3 responses to “Burn, Panera, Burn”

  1. I’ve lived my whole life in the coastal plains of North Carolina, so hurricanes are just a part of life in these parts. That said, the Big 3 of storms I’ve survived would probably be Hurricanes Fran, Floyd, and Isabelle, with the last of those three being the first nail in the coffin of my childhood home(Isabelle wrecked the roof, the contractor the mortgage company hired to fix it did half the work, took half the insurance money, ran and filed bankruptcy, the mortgage company dragged their feet releasing the other half of the insurance money to my father, the damage accumulated from the lack of a functioning roof outpaced my family’s ability to make repairs and by the time the mortgage company forced my family out in early 2012, the old place was barely standing and condemned shortly after the foreclosure.

    Also survived the last really bad N1H1 flu outbreak and Covid19 if you want to count them as natural disasters(technically they are, but I feel like most people put disease in a different box from things like major storms, wild fires, and geological disturbances(speaking of which, I did technically live through the worst earthquake to hit North Carolina in the last century or more, but that was more notable for being strong enough for people to feel it than any damage done, so inactive is the fault that cuts through this state, and I wasn’t even among those who felt it)).

    1. You’re a survivor. The fact that you lived through three hurricanes (not to mention N1HI and COVID) shows how resilient you are.

      That’s horrible what happened to your childhood home. I’m so sorry. It takes a special kind of monster to rob from people after they suffered through a natural disaster. The system is so broken.

      1. Also survived the storm that dropped a tree on the trailer I was renting and my housemate’s car, totalling both back in I think 2019.

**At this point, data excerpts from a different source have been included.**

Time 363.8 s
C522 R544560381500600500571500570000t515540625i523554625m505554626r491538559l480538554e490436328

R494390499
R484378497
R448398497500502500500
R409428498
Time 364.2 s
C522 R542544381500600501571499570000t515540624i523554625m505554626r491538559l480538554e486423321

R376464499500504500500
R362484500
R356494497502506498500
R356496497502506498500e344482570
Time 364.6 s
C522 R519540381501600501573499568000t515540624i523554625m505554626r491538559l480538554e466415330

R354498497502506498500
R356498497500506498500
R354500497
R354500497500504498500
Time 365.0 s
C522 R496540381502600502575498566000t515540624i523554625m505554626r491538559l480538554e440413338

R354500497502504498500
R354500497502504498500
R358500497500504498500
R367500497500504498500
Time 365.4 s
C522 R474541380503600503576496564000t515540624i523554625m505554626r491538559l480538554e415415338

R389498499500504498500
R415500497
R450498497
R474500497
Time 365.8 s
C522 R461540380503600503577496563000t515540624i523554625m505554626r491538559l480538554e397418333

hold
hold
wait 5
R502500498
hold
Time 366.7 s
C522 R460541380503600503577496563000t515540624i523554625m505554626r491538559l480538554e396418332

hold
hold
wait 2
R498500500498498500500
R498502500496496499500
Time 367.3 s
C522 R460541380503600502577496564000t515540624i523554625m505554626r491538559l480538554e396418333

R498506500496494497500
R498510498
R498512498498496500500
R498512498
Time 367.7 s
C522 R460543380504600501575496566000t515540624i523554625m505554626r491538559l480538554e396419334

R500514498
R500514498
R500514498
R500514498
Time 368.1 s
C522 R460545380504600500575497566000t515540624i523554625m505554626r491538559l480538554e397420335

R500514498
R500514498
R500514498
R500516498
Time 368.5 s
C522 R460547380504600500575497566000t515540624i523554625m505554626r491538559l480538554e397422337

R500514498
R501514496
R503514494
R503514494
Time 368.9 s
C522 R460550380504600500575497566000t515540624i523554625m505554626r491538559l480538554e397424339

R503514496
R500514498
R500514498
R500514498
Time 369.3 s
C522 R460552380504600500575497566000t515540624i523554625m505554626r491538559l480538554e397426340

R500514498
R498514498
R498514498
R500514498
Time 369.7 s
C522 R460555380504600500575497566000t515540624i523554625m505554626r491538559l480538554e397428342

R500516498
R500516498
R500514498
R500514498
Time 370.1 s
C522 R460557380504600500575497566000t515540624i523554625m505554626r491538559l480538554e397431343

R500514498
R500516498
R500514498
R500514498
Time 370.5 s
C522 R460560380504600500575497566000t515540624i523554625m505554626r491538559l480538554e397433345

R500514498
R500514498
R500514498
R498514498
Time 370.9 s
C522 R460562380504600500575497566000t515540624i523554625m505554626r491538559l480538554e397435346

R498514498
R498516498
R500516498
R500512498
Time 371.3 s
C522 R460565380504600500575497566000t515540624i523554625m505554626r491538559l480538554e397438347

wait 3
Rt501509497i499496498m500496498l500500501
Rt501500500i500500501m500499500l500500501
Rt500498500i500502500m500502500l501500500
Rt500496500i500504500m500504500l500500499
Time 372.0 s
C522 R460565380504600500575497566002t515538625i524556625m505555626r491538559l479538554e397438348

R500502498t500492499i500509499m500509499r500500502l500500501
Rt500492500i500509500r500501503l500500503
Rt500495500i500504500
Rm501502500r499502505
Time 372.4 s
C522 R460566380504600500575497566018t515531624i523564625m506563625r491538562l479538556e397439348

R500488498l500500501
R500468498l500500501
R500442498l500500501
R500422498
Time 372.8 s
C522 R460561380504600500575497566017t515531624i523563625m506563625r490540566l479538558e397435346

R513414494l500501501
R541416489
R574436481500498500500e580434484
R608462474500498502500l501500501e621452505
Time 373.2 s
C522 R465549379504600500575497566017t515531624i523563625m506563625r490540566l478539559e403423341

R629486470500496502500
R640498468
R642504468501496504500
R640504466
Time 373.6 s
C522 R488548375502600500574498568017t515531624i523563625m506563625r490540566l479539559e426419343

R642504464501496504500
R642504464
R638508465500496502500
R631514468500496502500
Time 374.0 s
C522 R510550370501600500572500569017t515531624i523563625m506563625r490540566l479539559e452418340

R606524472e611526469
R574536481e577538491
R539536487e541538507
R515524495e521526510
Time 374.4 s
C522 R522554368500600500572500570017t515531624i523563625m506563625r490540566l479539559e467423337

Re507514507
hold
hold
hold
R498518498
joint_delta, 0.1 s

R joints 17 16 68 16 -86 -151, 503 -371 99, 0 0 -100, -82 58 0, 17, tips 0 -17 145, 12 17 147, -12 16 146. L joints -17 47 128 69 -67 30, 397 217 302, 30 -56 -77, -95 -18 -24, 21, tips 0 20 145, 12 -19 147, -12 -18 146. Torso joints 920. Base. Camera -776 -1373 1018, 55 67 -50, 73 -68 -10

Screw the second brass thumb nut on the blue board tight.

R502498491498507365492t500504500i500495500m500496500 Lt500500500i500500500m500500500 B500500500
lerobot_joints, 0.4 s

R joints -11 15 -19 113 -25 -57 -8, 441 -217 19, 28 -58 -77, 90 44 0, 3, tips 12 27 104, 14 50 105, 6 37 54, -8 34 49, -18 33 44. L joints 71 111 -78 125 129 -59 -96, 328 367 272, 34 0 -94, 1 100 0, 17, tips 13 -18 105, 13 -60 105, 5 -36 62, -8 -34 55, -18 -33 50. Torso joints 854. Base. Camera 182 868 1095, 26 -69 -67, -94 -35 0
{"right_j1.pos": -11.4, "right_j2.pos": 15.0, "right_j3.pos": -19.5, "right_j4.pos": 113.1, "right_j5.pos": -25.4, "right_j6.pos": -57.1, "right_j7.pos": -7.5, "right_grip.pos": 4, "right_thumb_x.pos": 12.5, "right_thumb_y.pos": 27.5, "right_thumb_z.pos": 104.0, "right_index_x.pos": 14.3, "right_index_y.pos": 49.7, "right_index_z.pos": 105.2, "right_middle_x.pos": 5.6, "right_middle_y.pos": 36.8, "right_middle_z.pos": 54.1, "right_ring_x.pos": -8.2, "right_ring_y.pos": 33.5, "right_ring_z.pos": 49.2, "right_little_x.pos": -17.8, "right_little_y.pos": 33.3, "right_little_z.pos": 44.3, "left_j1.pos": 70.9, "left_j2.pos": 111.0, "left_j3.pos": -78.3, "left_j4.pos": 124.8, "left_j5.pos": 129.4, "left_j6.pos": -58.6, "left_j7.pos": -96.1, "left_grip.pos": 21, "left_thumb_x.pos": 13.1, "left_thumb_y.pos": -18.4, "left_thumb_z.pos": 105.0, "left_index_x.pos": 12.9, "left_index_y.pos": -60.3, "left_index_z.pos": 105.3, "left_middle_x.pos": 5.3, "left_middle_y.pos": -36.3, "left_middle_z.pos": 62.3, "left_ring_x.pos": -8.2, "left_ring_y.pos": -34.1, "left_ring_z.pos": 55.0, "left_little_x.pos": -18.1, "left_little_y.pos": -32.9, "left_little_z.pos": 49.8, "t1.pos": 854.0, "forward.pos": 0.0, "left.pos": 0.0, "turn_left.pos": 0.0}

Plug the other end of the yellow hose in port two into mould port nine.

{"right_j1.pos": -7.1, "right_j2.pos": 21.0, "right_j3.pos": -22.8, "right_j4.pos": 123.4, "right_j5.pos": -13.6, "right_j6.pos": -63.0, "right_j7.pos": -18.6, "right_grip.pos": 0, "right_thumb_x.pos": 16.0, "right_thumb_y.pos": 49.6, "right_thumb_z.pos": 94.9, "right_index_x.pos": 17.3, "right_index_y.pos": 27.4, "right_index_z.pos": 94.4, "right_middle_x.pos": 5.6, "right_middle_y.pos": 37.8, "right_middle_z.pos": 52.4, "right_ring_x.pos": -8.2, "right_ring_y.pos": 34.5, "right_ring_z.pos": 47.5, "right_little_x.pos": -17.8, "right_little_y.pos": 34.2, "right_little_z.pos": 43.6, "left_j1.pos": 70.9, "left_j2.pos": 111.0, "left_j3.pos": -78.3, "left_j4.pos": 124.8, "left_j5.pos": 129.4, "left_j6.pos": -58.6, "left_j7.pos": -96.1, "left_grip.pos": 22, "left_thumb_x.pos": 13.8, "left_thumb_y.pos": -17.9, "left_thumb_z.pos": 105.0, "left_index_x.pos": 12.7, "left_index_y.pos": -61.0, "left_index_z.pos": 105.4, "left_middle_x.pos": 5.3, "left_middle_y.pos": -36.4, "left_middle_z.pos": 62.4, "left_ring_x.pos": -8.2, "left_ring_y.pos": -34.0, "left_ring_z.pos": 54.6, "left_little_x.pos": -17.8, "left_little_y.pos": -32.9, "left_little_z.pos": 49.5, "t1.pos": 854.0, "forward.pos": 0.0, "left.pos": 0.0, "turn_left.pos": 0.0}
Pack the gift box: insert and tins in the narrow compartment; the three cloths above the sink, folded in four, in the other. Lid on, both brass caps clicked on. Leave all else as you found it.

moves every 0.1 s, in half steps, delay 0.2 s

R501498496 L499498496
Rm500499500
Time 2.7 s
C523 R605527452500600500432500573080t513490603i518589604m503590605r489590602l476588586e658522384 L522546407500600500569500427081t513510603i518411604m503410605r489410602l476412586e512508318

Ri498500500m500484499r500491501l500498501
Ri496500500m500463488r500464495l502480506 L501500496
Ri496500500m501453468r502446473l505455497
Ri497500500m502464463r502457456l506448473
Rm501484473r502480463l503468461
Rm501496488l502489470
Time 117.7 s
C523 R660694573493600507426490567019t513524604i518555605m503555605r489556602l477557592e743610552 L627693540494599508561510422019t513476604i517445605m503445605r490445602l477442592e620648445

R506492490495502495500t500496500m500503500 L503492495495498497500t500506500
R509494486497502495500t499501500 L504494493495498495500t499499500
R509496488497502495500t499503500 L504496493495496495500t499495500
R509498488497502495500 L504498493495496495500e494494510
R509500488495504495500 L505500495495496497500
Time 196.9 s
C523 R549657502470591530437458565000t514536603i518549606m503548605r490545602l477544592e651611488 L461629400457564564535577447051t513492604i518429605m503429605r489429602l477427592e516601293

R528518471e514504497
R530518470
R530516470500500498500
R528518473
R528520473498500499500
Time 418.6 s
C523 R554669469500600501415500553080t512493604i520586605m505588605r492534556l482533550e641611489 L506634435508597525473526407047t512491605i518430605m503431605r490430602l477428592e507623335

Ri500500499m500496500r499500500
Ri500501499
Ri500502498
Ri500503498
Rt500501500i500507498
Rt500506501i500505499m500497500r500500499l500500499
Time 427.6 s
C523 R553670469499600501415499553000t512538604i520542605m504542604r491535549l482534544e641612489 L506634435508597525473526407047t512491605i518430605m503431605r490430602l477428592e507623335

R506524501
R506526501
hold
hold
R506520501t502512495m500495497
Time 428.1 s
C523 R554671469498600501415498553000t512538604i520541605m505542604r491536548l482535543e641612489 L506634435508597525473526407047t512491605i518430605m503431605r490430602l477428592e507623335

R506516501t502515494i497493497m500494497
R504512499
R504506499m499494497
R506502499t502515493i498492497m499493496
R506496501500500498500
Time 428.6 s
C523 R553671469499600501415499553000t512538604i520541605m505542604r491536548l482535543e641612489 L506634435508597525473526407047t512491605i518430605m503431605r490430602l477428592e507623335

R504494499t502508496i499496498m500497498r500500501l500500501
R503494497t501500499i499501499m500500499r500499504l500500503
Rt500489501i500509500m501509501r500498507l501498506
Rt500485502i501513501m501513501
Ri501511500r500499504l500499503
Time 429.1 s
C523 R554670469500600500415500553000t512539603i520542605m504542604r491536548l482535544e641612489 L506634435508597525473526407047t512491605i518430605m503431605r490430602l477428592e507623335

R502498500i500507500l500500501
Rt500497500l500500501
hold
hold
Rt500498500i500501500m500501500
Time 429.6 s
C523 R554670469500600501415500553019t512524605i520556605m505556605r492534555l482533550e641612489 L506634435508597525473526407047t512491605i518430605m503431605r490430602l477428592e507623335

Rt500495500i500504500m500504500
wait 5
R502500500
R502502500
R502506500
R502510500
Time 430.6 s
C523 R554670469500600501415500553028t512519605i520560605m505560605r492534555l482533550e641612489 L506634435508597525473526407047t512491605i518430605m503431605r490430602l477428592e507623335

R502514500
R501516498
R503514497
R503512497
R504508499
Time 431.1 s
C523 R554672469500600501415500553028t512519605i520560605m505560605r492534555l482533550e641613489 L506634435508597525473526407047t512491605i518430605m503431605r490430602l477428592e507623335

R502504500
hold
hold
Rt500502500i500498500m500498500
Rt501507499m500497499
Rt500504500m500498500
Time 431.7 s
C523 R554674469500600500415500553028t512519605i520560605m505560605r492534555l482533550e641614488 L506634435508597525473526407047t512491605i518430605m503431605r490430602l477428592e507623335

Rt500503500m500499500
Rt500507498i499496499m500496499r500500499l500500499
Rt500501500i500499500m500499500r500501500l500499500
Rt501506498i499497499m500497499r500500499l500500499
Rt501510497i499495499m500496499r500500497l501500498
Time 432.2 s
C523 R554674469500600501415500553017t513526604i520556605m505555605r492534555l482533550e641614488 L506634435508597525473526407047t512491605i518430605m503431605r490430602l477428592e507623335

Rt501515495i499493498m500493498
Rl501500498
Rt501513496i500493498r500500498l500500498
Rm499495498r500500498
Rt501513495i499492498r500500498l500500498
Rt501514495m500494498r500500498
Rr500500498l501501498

        And yeah, the fallout from Isabelle was something. For years we dealt with it raining indoors every time it rained, had to move the family computer like half-a-dozen times because it was in the splash zone of the indoor rain, the back porch completely collapsed in on itself, the roof of the backporch collapsing left a gap between floor and wall along the back wall of the second floor “Mother-in-law’s apartment” wide enough to see sunlight through, my at the time girlfriend fell through the kitchen floor despite being less than a hundred pounds soaking wet. Downright comical if you aren’t the one living through it. Granted, the decline took place over nearly a decade, but it’s a prime example of how failing to make timely repairs can snowball out of control.